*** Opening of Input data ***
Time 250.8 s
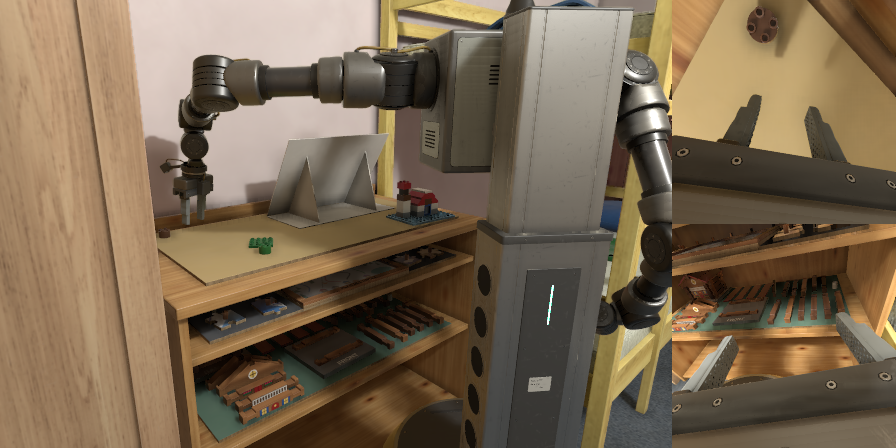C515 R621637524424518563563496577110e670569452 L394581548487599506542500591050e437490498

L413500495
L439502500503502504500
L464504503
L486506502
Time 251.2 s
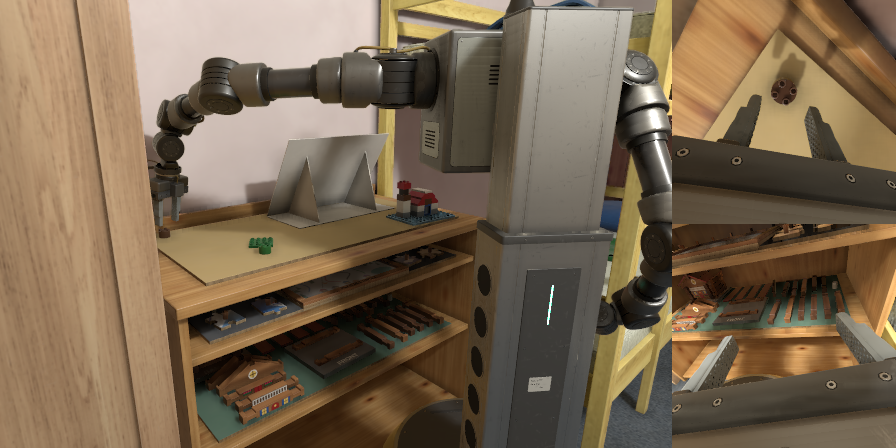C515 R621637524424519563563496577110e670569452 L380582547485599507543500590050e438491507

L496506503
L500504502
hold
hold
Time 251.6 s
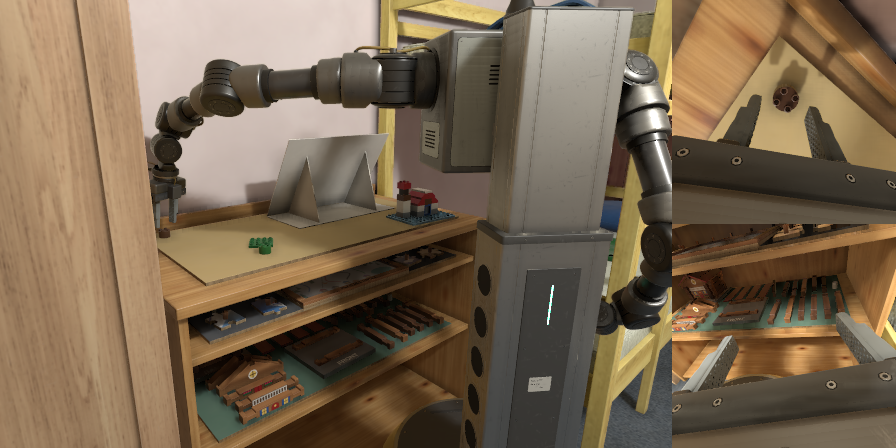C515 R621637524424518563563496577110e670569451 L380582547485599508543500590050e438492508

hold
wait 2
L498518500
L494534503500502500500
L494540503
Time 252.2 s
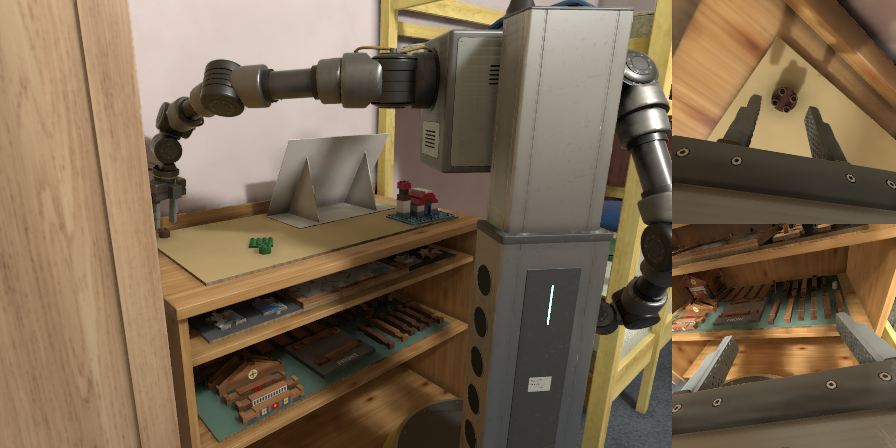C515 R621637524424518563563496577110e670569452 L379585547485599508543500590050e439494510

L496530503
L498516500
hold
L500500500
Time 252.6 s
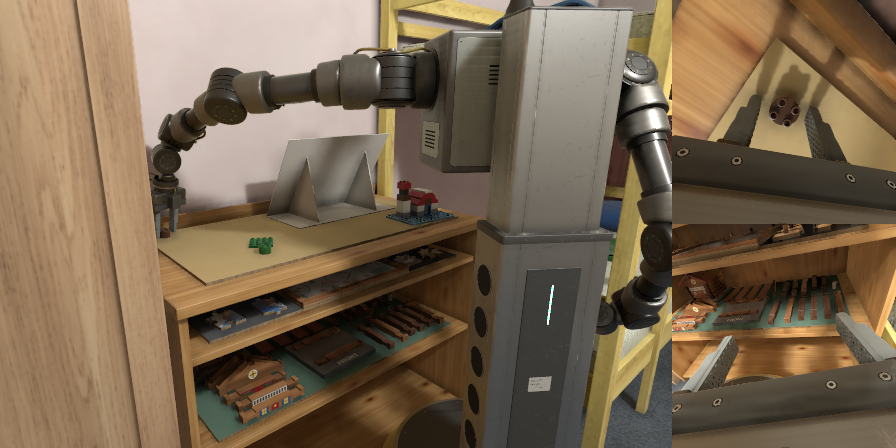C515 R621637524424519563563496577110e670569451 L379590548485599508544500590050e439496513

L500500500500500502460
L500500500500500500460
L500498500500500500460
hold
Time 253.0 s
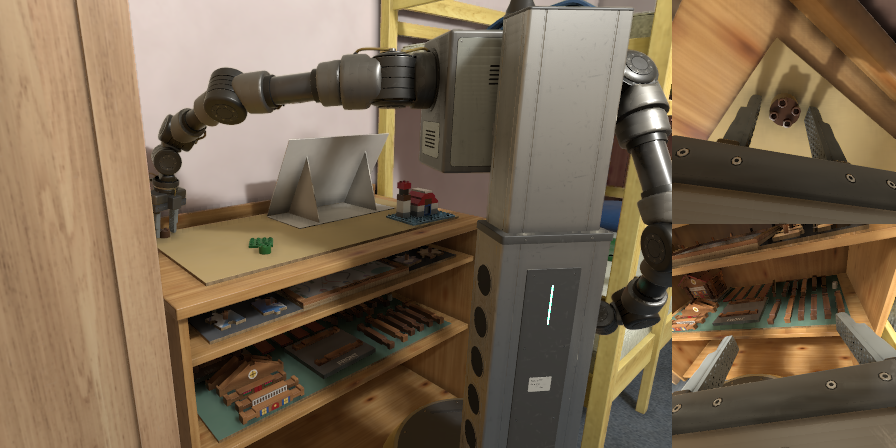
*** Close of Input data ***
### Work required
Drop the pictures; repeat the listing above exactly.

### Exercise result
Time 250.8 s
C515 R621637524424518563563496577110e670569452 L394581548487599506542500591050e437490498

L413500495
L439502500503502504500
L464504503
L486506502
Time 251.2 s
C515 R621637524424519563563496577110e670569452 L380582547485599507543500590050e438491507

L496506503
L500504502
hold
hold
Time 251.6 s
C515 R621637524424518563563496577110e670569451 L380582547485599508543500590050e438492508

hold
wait 2
L498518500
L494534503500502500500
L494540503
Time 252.2 s
C515 R621637524424518563563496577110e670569452 L379585547485599508543500590050e439494510

L496530503
L498516500
hold
L500500500
Time 252.6 s
C515 R621637524424519563563496577110e670569451 L379590548485599508544500590050e439496513

L500500500500500502460
L500500500500500500460
L500498500500500500460
hold
Time 253.0 s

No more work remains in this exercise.